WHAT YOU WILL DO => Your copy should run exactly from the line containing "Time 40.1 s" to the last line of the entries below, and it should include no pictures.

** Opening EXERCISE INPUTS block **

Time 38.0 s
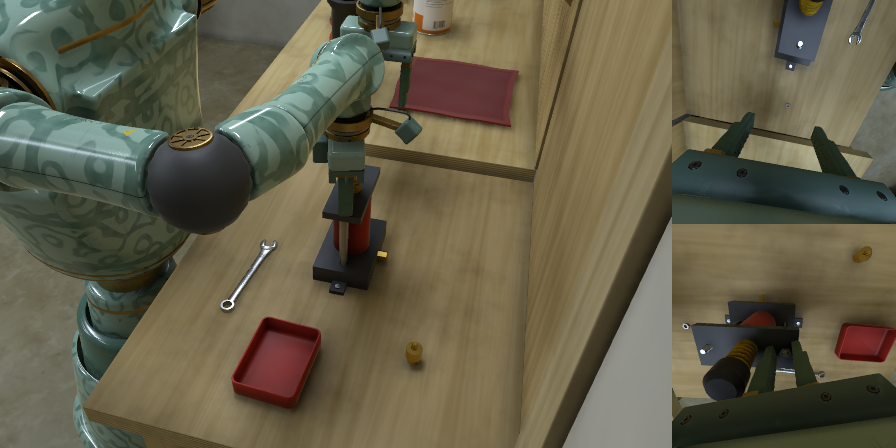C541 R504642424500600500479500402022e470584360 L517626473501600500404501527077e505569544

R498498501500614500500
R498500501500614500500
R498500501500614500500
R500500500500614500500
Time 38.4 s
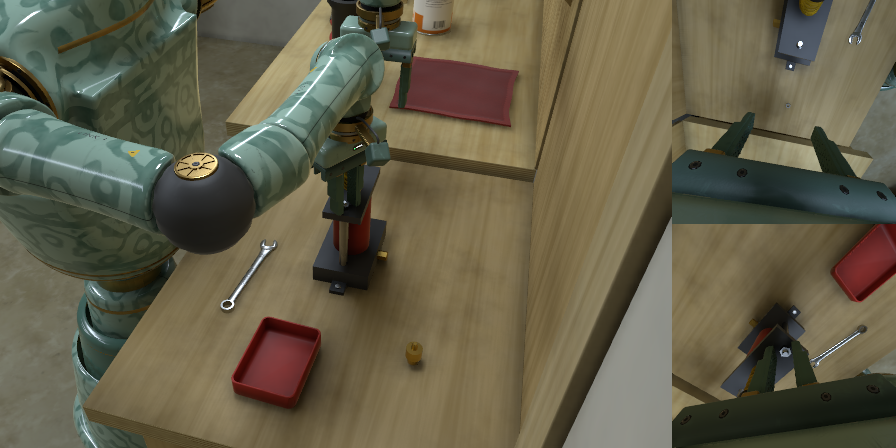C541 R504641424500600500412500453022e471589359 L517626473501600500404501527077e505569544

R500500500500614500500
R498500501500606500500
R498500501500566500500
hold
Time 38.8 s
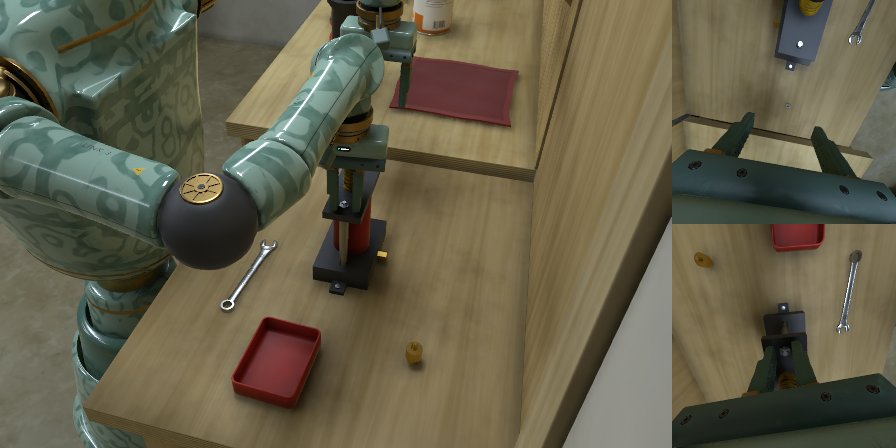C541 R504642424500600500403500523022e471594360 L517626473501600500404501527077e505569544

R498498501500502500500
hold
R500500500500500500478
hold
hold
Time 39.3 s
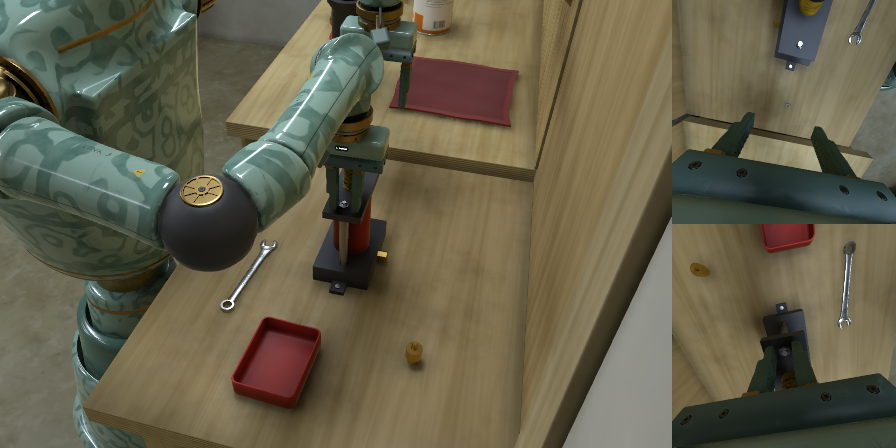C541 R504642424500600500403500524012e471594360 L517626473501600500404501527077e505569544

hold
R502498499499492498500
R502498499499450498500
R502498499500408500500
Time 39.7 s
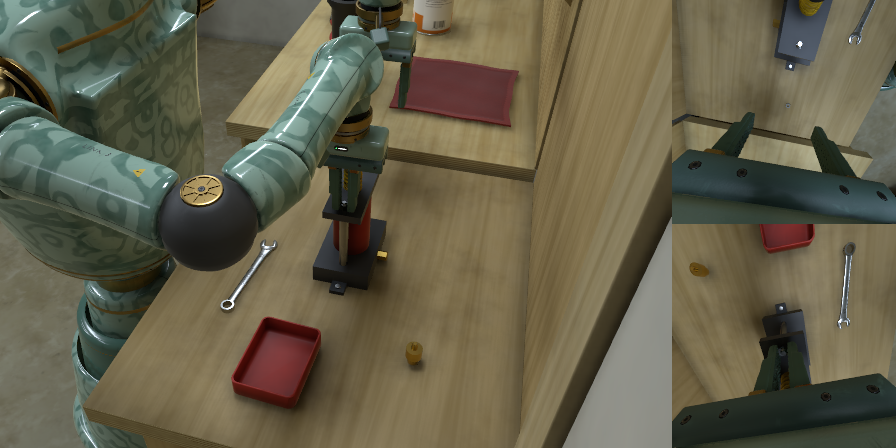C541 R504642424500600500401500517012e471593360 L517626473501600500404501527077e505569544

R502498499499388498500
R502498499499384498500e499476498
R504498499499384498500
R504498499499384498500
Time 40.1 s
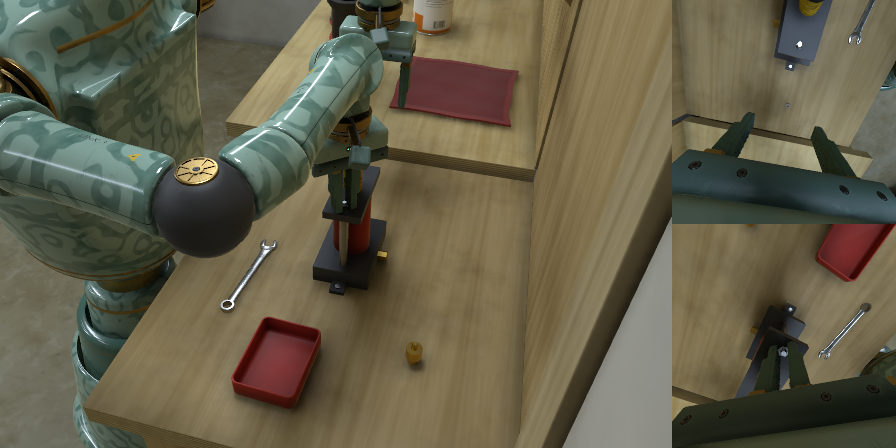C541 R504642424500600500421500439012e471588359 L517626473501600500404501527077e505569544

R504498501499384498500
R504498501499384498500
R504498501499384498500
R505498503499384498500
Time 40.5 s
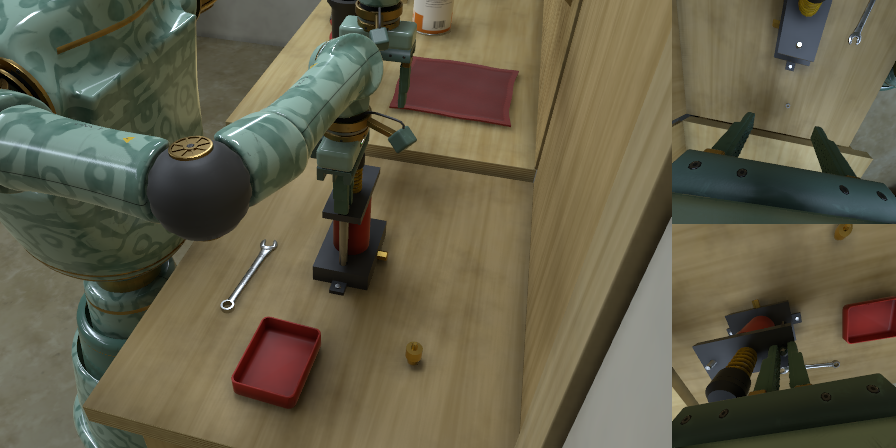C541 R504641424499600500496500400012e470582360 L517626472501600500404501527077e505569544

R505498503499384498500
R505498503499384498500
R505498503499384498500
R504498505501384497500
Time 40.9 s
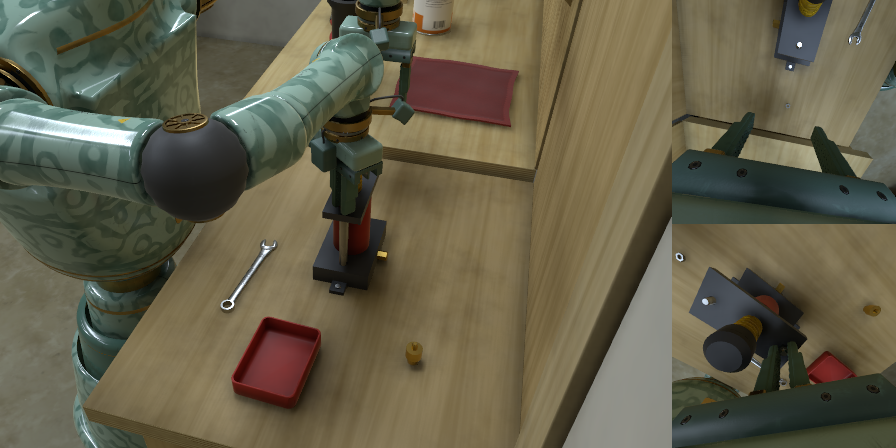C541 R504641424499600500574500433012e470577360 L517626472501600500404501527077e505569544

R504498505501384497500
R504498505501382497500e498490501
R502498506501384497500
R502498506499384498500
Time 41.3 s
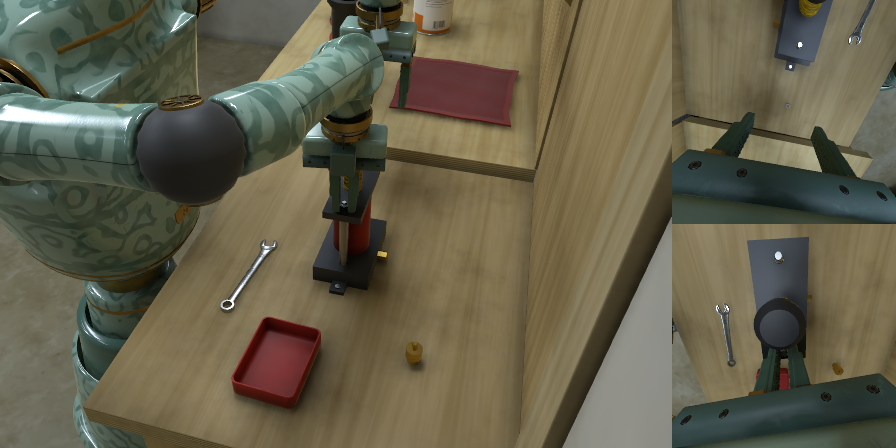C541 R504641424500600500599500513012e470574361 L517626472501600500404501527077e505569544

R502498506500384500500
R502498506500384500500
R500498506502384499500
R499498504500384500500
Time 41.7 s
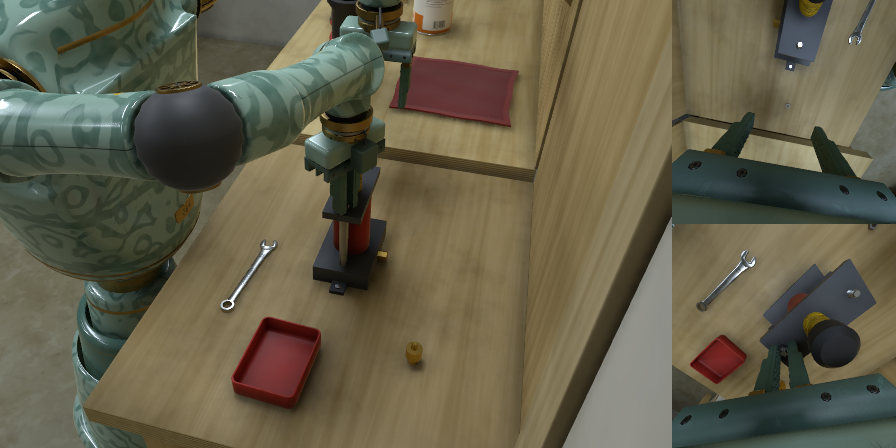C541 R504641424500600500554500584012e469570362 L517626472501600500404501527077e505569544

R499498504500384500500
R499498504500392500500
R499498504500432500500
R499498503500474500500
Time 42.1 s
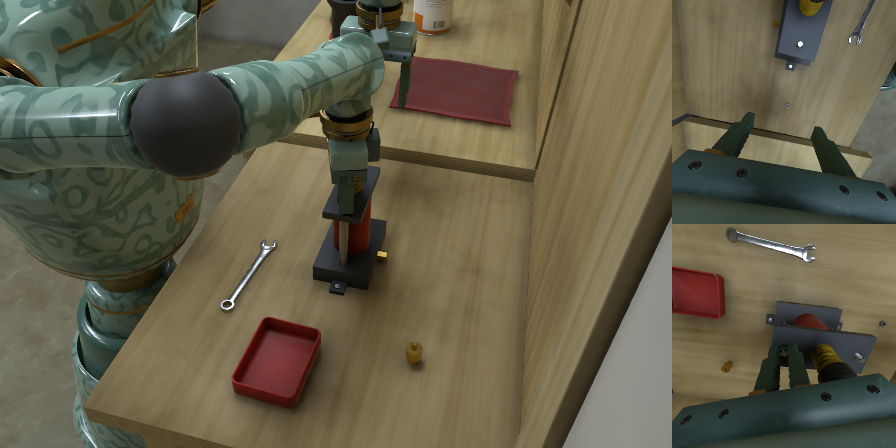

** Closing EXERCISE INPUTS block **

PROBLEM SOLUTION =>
Time 40.1 s
C541 R504642424500600500421500439012e471588359 L517626473501600500404501527077e505569544

R504498501499384498500
R504498501499384498500
R504498501499384498500
R505498503499384498500
Time 40.5 s
C541 R504641424499600500496500400012e470582360 L517626472501600500404501527077e505569544

R505498503499384498500
R505498503499384498500
R505498503499384498500
R504498505501384497500
Time 40.9 s
C541 R504641424499600500574500433012e470577360 L517626472501600500404501527077e505569544

R504498505501384497500
R504498505501382497500e498490501
R502498506501384497500
R502498506499384498500
Time 41.3 s
C541 R504641424500600500599500513012e470574361 L517626472501600500404501527077e505569544

R502498506500384500500
R502498506500384500500
R500498506502384499500
R499498504500384500500
Time 41.7 s
C541 R504641424500600500554500584012e469570362 L517626472501600500404501527077e505569544

R499498504500384500500
R499498504500392500500
R499498504500432500500
R499498503500474500500
Time 42.1 s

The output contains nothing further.